AA: Hey Ryan! We heard you have new music dropping soon. Describe it in 5 words or less.

RRLK: Dynamic Melodic Progressive Cerebral Rock

AA: What do you hope listeners walk away with after hearing your music?

RRLK: We are mourning the loss of Rush's drummer Neil Peart, a titan in the industry and the consummate musician's musician and lyricist. I want to help carry on his message...to think deeply, not accept things at face value, and to treat each other with kindness and dignity. The disc is called Occam's Foil, and it is a play on the famous theory of Occam's Razor, which posits that the most simple answer is usually the correct one. I call B.S.! Father William of Ockham was a medieval priest in England, and I think his theory was a play on not questioning the church, which was all-powerful and omniscient at that time. I think that we should question everything, find alternate solutions, and take time to listen to people with whom you might not agree. That's how we progress as people. Peart railed about this on Rush's breakthrough album, 2112. He was inspired by the controversial author Ayn Rand. That spirit of individualism and liberty of heart and mind permeate my music, my lyrics, and hopefully diffuses into the hearts of our listeners as well.

AA: We know you are not only a talented musician but also a songwriter, how do you work through periods when you can’t seem to come up with any ideas? Do you have any tips to work through writers block?

RRLK: I have a degree in Creative Writing and was a high school English teacher down in Texas for a couple years (right around the time I released Legacy of Fools in 2008). You'd think that part of the education was an emphasis on pushing through writer's block, but it wasn't. As much as I'd like to think their is an endless supply of Rocket Fuel, I run into times when I can't write a damn word that makes any sense or doesn't sound like the worst cliche ever. And sometimes I have an idea that seems so powerful and fresh, but I will go back and listen to my back-catalog and realize that I have already expressed the exact same sentiment in a previous song. SO FRUSTRATING! I draw inspiration from the joy and pain of my past, the possibilities of the future, and my love for my family and friends. I also read and watch the news. The first song on the album, "Hate Counter," was definitely inspired by current events in El Paso, our recording city and my former hometown. The shooting at Walmart in July of 2019 and the filthy camps where migrant children were separated from their families drove us to write a very angry song. But it ends on a note of "Hope and Love..."

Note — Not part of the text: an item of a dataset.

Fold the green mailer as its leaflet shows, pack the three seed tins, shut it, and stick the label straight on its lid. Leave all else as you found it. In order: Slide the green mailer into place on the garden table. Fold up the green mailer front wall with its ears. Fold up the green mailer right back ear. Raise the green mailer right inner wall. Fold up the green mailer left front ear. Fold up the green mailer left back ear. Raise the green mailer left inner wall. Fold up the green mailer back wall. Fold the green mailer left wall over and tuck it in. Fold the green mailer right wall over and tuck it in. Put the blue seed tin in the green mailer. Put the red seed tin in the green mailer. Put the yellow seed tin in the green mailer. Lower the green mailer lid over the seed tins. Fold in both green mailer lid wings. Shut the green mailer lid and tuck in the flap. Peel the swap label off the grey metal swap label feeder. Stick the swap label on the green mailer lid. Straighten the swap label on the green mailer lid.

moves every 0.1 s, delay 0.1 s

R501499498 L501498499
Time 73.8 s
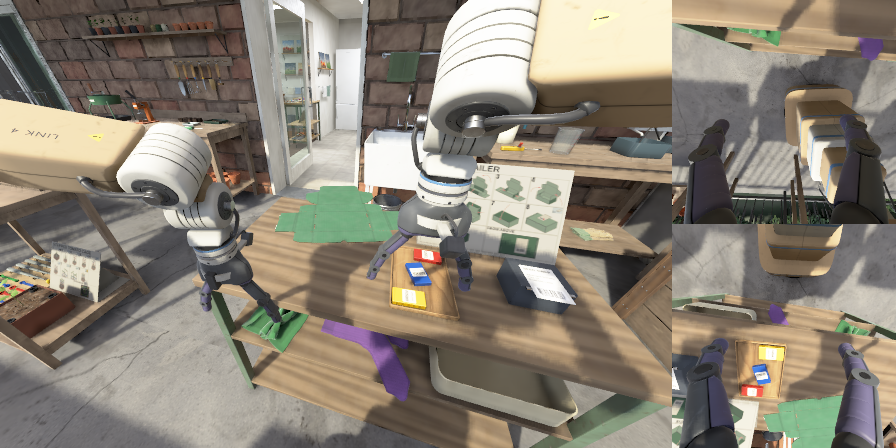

AA: When you need to get your creative juices flowing – what is something you do?

RRLK: A stroll through Manhattan, a hike through the Cape Henlopen State Park in Delaware, and a period of reflection on what is moving me at that given time always does the trick. As I said, I do draw inspiration from the news, politics, literature, and music. Sometimes I have to isolate myself, so I walk with noise-cancelling headphones on with no music and just the sound of my breathing. Invariably, the words and melodies come.

AA: If you can only listen to one song on repeat for a month – what are you choosing?

Let's go with "It's A Dream" by Neil Young from his album Prairie Wind. The mood it sets and the string arrangements stretch that song from 6 and a half minutes to seemingly an hour. Love it.

You can find all of the last 5 Little Kings records available on their CD Baby store at https://store.cdbaby.com/Artist/LittleKing. The Faithful FOLK ( that's “Friends Of Little King”) can find them @littlekingtunes for both FB and IG, and our web site is www.littlekingtunes.com.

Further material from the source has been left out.